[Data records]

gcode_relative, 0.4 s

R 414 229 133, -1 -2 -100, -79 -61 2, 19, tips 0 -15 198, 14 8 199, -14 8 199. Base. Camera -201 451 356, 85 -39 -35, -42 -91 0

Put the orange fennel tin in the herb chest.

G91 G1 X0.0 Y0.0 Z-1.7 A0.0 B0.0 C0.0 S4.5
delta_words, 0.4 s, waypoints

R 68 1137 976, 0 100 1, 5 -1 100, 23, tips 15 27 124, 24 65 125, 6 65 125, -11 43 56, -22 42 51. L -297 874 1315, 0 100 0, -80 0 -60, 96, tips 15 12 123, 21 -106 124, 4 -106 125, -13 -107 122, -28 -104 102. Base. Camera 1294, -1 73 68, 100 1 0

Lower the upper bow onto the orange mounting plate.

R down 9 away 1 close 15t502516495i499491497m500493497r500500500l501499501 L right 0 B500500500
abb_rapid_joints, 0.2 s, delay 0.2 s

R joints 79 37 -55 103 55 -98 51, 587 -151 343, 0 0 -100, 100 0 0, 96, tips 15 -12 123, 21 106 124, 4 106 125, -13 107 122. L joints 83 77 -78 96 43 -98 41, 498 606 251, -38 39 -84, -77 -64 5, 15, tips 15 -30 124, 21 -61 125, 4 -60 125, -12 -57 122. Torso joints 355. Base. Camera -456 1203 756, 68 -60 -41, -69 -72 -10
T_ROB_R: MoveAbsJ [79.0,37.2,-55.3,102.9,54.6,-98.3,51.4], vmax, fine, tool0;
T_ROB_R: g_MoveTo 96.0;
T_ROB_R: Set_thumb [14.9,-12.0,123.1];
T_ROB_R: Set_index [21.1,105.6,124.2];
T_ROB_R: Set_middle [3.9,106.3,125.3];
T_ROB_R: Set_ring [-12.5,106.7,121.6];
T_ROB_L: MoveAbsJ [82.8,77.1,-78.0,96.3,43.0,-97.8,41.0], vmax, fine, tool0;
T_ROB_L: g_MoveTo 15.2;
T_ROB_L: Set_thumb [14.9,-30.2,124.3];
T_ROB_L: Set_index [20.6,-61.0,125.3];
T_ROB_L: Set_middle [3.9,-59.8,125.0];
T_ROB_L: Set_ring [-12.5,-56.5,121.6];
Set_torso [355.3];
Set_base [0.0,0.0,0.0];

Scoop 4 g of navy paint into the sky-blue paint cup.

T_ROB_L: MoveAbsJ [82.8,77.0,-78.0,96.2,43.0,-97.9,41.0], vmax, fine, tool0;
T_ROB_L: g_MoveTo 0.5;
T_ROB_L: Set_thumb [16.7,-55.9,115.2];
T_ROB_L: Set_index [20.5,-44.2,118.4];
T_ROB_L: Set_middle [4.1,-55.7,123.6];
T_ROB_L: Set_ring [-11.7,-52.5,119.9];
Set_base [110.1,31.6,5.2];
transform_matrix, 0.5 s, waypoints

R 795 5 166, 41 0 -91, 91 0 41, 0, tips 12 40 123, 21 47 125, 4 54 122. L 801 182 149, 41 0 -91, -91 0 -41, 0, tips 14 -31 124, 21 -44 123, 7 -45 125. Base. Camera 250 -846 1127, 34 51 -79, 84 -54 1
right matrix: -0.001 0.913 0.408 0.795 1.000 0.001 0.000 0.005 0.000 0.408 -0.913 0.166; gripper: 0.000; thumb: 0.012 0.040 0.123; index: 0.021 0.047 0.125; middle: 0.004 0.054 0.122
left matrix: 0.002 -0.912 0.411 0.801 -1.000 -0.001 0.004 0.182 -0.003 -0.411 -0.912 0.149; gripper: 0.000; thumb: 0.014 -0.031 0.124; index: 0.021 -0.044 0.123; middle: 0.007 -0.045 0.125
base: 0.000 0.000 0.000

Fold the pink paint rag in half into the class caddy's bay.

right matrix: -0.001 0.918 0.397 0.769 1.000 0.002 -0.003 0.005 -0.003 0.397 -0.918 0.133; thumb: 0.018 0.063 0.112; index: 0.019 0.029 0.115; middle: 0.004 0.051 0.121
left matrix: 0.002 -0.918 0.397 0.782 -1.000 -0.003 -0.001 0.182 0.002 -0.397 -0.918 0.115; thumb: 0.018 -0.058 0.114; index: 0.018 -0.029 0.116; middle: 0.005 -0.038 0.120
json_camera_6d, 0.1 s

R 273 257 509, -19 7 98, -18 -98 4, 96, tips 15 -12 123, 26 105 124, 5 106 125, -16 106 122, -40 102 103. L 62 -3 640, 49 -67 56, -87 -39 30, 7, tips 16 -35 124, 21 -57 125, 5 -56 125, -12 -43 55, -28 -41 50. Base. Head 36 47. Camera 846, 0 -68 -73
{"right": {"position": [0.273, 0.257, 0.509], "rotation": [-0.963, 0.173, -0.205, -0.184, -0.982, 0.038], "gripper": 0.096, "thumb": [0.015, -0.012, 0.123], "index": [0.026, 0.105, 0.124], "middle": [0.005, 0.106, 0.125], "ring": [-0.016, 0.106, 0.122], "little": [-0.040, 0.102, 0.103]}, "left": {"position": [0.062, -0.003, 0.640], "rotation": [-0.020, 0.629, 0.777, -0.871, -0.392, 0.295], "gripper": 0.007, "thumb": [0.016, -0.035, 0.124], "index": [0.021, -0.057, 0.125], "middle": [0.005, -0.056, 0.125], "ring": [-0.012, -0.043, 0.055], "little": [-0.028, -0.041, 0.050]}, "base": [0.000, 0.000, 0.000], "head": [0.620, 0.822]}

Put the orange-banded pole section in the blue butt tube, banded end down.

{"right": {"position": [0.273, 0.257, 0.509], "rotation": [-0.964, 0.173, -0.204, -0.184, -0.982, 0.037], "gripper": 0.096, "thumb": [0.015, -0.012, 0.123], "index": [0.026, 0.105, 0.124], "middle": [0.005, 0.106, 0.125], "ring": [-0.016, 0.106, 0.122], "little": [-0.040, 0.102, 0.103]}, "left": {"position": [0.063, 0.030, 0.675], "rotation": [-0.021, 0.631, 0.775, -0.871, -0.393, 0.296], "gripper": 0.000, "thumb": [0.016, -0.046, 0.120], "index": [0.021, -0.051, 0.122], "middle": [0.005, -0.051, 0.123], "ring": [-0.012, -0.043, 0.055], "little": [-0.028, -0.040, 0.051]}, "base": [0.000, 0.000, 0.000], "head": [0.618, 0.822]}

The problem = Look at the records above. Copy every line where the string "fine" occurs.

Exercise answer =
T_ROB_R: MoveAbsJ [79.0,37.2,-55.3,102.9,54.6,-98.3,51.4], vmax, fine, tool0;
T_ROB_L: MoveAbsJ [82.8,77.1,-78.0,96.3,43.0,-97.8,41.0], vmax, fine, tool0;
T_ROB_L: MoveAbsJ [82.8,77.0,-78.0,96.2,43.0,-97.9,41.0], vmax, fine, tool0;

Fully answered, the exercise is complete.